Fluid Catalytic Cracking

Fluid catalytic cracking (FCC) is the most important conversion process used in petroleum refineries. It is widely used to convert the high-boiling, high-molecular weight hydrocarbon fractions of petroleum crude oils to more valuable gasoline, olefinic gases, and other products. Cracking of petroleum hydrocarbons was originally done by thermal cracking, which has been almost completely replaced by catalytic cracking because it produces more gasoline with a higher octane rating.
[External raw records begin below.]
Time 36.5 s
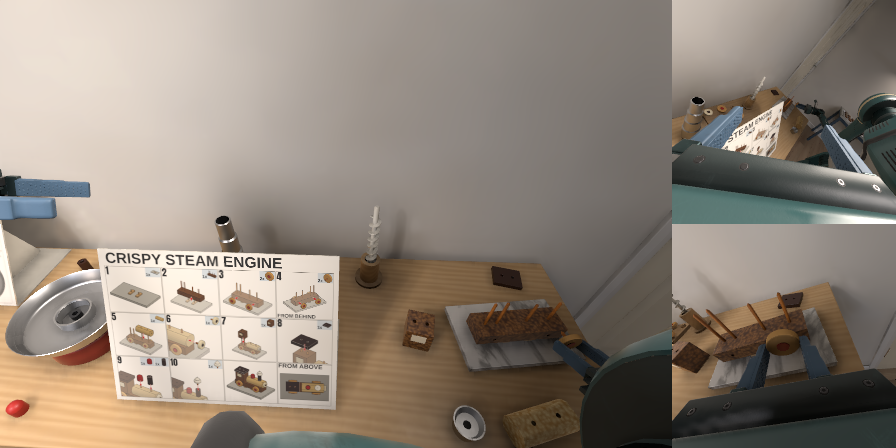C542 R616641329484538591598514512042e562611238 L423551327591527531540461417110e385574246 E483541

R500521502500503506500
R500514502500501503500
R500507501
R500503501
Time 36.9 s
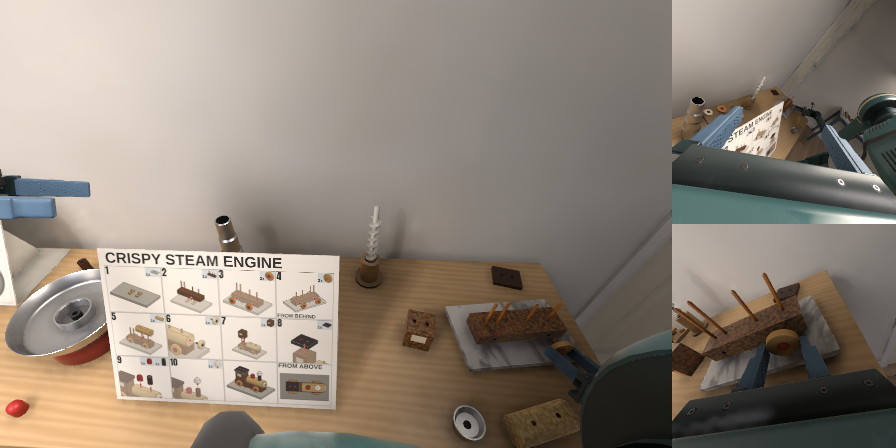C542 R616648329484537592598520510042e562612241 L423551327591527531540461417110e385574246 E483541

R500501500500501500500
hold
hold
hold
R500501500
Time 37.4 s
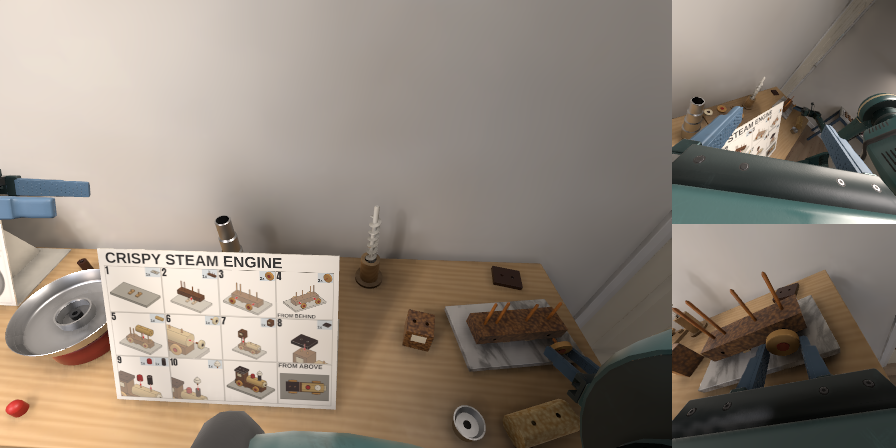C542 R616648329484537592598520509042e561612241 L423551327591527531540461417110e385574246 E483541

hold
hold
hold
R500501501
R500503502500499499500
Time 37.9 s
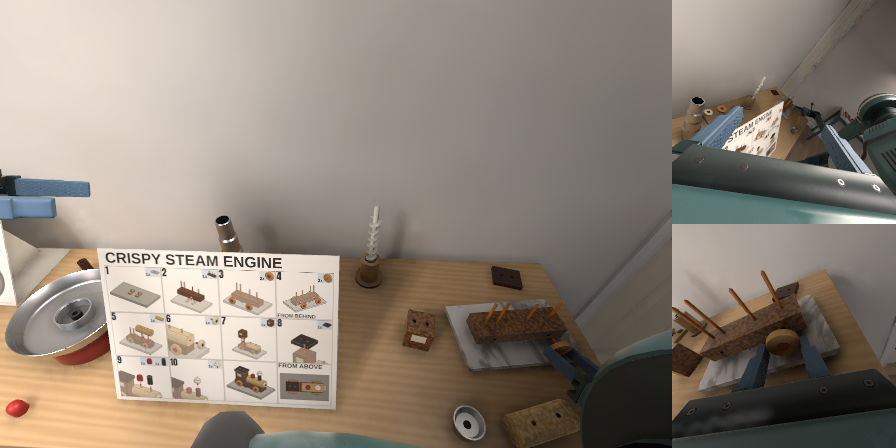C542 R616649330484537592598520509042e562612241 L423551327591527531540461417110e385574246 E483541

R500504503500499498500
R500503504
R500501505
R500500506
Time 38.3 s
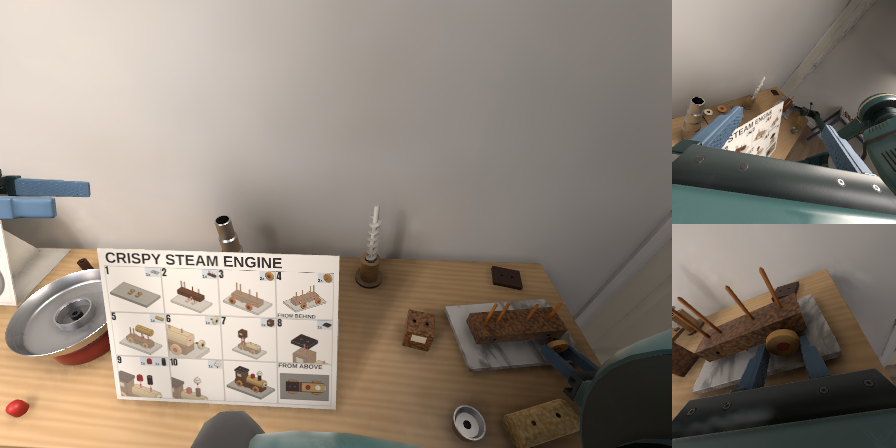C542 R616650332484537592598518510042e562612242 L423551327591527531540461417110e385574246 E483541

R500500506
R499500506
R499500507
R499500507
It also produces byproduct gases that are more olefinic, and hence more valuable, than those produced by thermal cracking.
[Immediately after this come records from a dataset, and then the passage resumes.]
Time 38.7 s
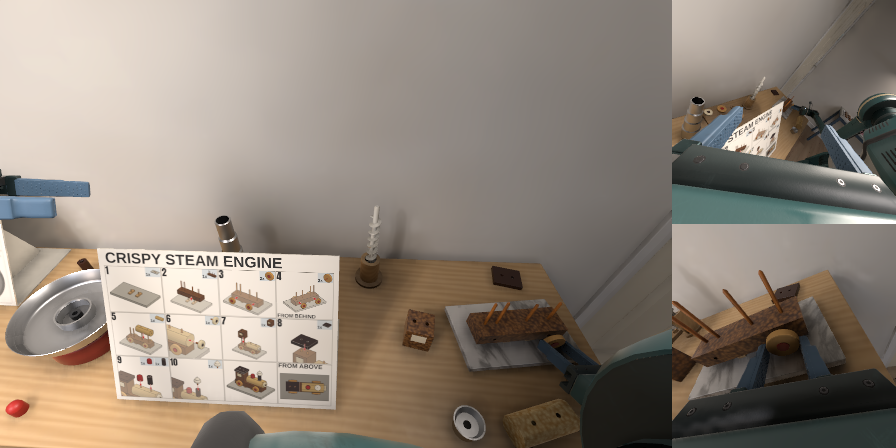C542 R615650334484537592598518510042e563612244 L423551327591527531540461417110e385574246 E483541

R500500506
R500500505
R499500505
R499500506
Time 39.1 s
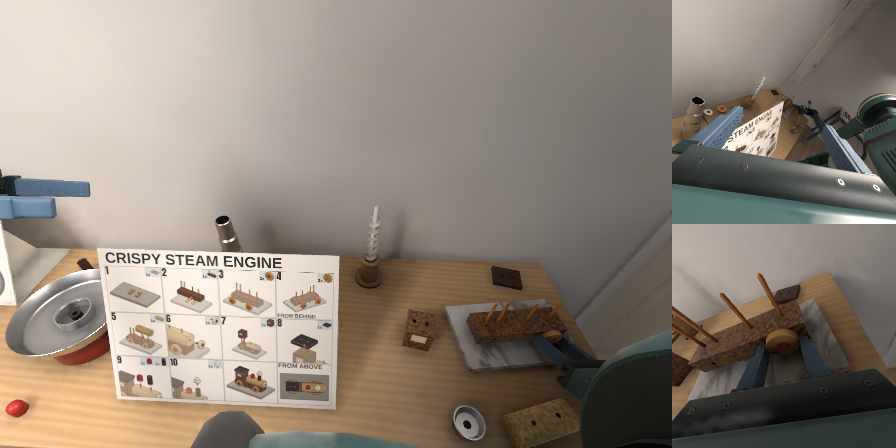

The feedstock to an FCC is usually that portion of the crude oil that has an initial boiling point of 340 °C or higher at atmospheric pressure and an average molecular weight ranging from about 200 to 600 or higher. This portion of crude oil is often referred to as heavy gas oil or vacuum gas oil (HVGO). The FCC process vaporizes and breaks the long-chain molecules of the high-boiling hydrocarbon liquids into much shorter molecules by contacting the feedstock, at high temperature and moderate pressure, with a fluidized powdered catalyst.

In effect, refineries use fluid catalytic cracking to correct the imbalance between the market demand for gasoline and the excess of heavy, high boiling range products resulting from the distillation of crude oil.

As of 2006, FCC units were in operation at 400 petroleum refineries worldwide and about one-third of the crude oil refined in those refineries is processed in an FCC to produce high-octane gasoline and fuel oils. During 2007, the FCC units in the United States processed a total of 5,300,000 barrels (834,300,000 litres) per day of feedstock and FCC units worldwide processed about twice that amount.